I am down with the Viral and have been given (God sent time??) to relax after a hectic month.
I have caught up and read all the blogs I wanted to. Even read a lot of the Fun Wall posts my friends have been sending me on FaceBook. (Yup! I wasn't checking them either!!!) Until now, I'd not given due attention to all the applications on FB and finally did that as well!
On a lark I thought I would look for somebody through the Friend Finder. And it was easier than I thought. I found him...on top of the list of profiles, with a photograph that was clearly him, only 15 years older!
His profile is 'Private' and therefore, I know nothing about him. I am so tempted to send him a "Hey" message.
Even discussed it with hubby who thinks its a bad idea. Because we have been estranged for the past 15 odd years and it will seem odd to him, that I am trying to initiate contact with him after the lapse of all this time.
And its not just the lapse of time. It also has to do with the bad blood that has flown between our two families, over this last decade and a half.
He is my first cousin and the son of my dad's older brother who cheated my father off his life's earnings in one single shot... (Wrote about it when I first started blogging dated Oct 9, 2003).
Its not about forgiving or forgetting.
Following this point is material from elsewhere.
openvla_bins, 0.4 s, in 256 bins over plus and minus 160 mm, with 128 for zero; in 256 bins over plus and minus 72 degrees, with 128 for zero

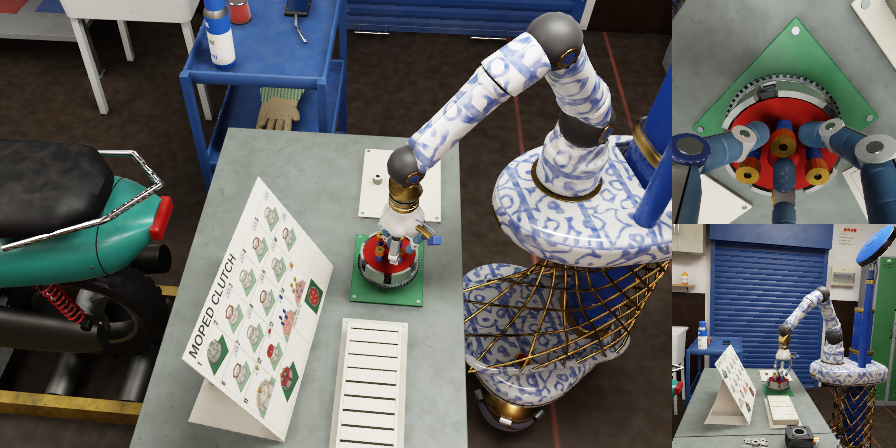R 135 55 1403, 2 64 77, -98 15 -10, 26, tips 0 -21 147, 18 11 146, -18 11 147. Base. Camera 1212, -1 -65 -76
Somehow, I feel life is too short to hold grudges forever and we should all move on!
Somehow, seeing a thumbnail profile picture has brought many memories, mostly good ones. He was my Guru in my growing years, since he is just three months my senior. Taught me what I know about music... We were close, and during summer holidays, or wedding celebrations, virtually inseperable. "Thick as thieves" my mom would say!
We have shared several good times together .... Isn't it sad that I can't just open his "Message" window and write to him?